O último destes ataques em série apareceu esta semana na carta aberta dos servidores das FPEs e da CGIIRC que acusa o governo de articular a exoneração injustificada da Coordenadora-Geral de Índios Isolados e de Recente Contato, Leila Sotto-Maior, e da Coordenadora de Planejamento e Apoio às Frentes de Proteção Etnoambiental, Paula Pires.

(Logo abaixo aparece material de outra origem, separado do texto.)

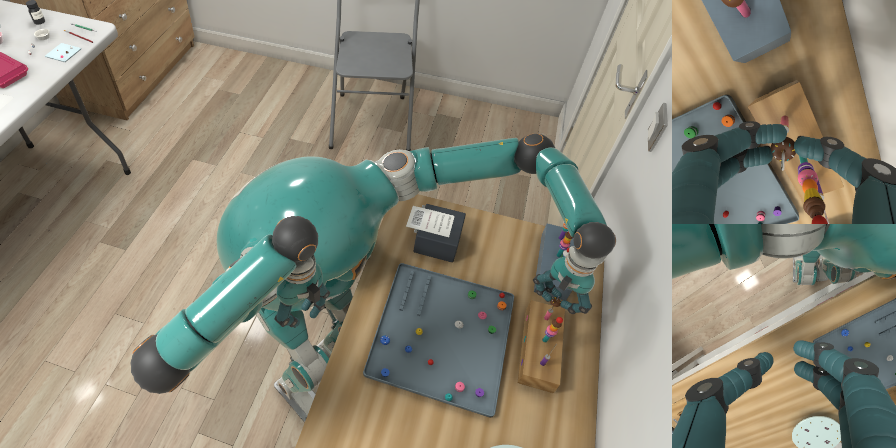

O enfraquecimento da política de proteção dos povos isolados e de recente contato, estabelecida em 1987, vem redundando em situações dramáticas para os povos isolados, decorrentes de invasões de suas terras não coibidas pelo poder público. "É muito provável que, se a política de estrangulamento da Funai não for revertida, ocorrerá no curto prazo um grave aumento das pressões, violências e massacres contra os isolados, recém-contatados e integrados, em territórios que deveriam ser protegidos pela União", afirma Fany Ricardo, coordenadora do Programa de Monitoramento do ISA.



Além do Vale do Javari, estão sob séria ameaça povos tão diversos e distantes como: os Moxi hatëtëma thëpë (TI Yanomami) – pressionados por garimpeiros; os Awá (TIs Awá, Araribóia, Alto Turiaçu) no Maranhão – por madeireiros e fazendeiros; os Piripkura e Kawahiva do Rio Pardo (TIs de mesmo nome), no Mato Grosso – por madeireiros e fazendeiros; ou os isolados da TI Alto Tarauacá, na fronteira entre o Acre e o Peru – por madeireiros, fazendeiros e narcotraficantes.

É ainda possível evitar a tragédia iminente de que estes povos sejam exterminados, ou que tenham o mesmo destino trágico de povos que vivem no atual o estado de Rondônia, como Akuntsu (TI Omerê) e Juma (TI Uru-Eu-Wau-Wau) - reduzidos a uma família; ou mesmo o “índio do buraco” (TI Tanaru) - reduzido involuntariamente ao triste convívio apenas consigo mesmo.

Se o respeito à vida humana e ao direito nacional e internacional não são razões suficientes para os ocupantes do governo federal atuarem em defesa dos índios, é importante não esquecer que crises humanitárias desta gravidade comprometem ainda mais a imagem do Brasil no exterior e prejudicam a capacidade do país de atrair novos investimentos.